Жан-Марк резко повернулся к бабушке. Инспектор, приглядываясь к нему, спросил:

— И что ответила молодая особа?

— Ничего. А когда мы две недели спустя узнали, что Жан-Марк обручился с мадемуазель Сарразен, нам стало все ясно.

— Девушки знали друг друга?

— Нет… По крайней мере я их не знакомил.

— Господин инспектор, — произнес Жонне дрожащим голосом, — не думаете же вы, что…

— Я ничего не думаю, — ответил Сенвиль. — Я только слушаю и запоминаю. Когда вы в последний раз видели мадемуазель Сарразен? — снова обратился он к Жан-Марку.

— В воскресенье… Вчера… Около четырех… И все было так хорошо… Так хорошо!..

— Где вы виделись?

— У нее.

— «У нее» — это значит у ее родителей?

Голова Жан-Марка запрокинулась. Он забился в конвульсиях.
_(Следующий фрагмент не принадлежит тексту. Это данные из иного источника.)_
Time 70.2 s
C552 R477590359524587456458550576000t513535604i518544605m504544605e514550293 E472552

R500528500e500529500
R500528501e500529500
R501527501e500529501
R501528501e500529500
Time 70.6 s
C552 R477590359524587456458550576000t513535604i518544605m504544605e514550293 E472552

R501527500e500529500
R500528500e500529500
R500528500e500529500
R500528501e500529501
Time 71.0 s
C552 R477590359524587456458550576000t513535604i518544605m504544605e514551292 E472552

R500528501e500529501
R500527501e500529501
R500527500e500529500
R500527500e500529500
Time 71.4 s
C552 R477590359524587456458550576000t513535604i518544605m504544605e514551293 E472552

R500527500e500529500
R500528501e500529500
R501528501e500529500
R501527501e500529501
— Надо вызвать врача! — крикнул Жонне.

— Не надо, — сказал Сенвиль, вставая. — Достаточно будет свежего воздуха.

— Надеюсь, вы не станете вынуждать этого несчастного пойти с вами? — вызывающе спросила бабушка.
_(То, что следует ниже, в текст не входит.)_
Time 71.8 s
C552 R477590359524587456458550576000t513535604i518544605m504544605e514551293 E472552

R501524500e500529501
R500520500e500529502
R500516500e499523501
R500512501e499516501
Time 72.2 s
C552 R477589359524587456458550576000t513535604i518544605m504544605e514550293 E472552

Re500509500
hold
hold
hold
— Вынуждать не буду, дорогая госпожа, только попрошу. Он — главный свидетель. Понимаю, ему хотелось бы остаться дома. Кроме всего прочего, он еще и простужен. Но я убежден, что он заинтересован в быстром выяснении дела. А может, есть уже какой-нибудь ответ из Парижа. Тело должно быть найдено. Если преступник не… — он начертил в воздухе нечто вроде креста.

— …не четвертовал тело, чтобы лучше спрятать концы? — закончила за него бабушка.

— Перестань, мама, перестань! — тихо вскрикнула Эмилия.

Жонне сел рядом с сыном и взял его за руку. Судороги прекратились. По счастью, Жан-Марк ничего не слышал.

— Вы отлично знаете, как поддержать человека, дружившего с жертвой, — сказала бабушка и, передразнивая инспектора, начертила в воздухе крест.

Сенвиль не выдержал.

— Не воображайте, пожалуйста, что, если у вас седые волосы, вам все можно! Господин Жан-Марк Берже, я вас прошу…

Вера инспектора в выносливость человеческого организма оказалась ненапрасной. Жан-Марк встал.

— Можно мне пойти с вами? — умоляющим тоном спросил отец. — Я хотел бы сопровождать сына.

— Как вам угодно. В машине есть одно место.

— Я тоже, — сказала бабушка.

— Одно место — это не два.

— Ох, золотко мое, — плакала Эмилия, обнимая Жан-Марка. — Возьми шарф и закутай как следует горло.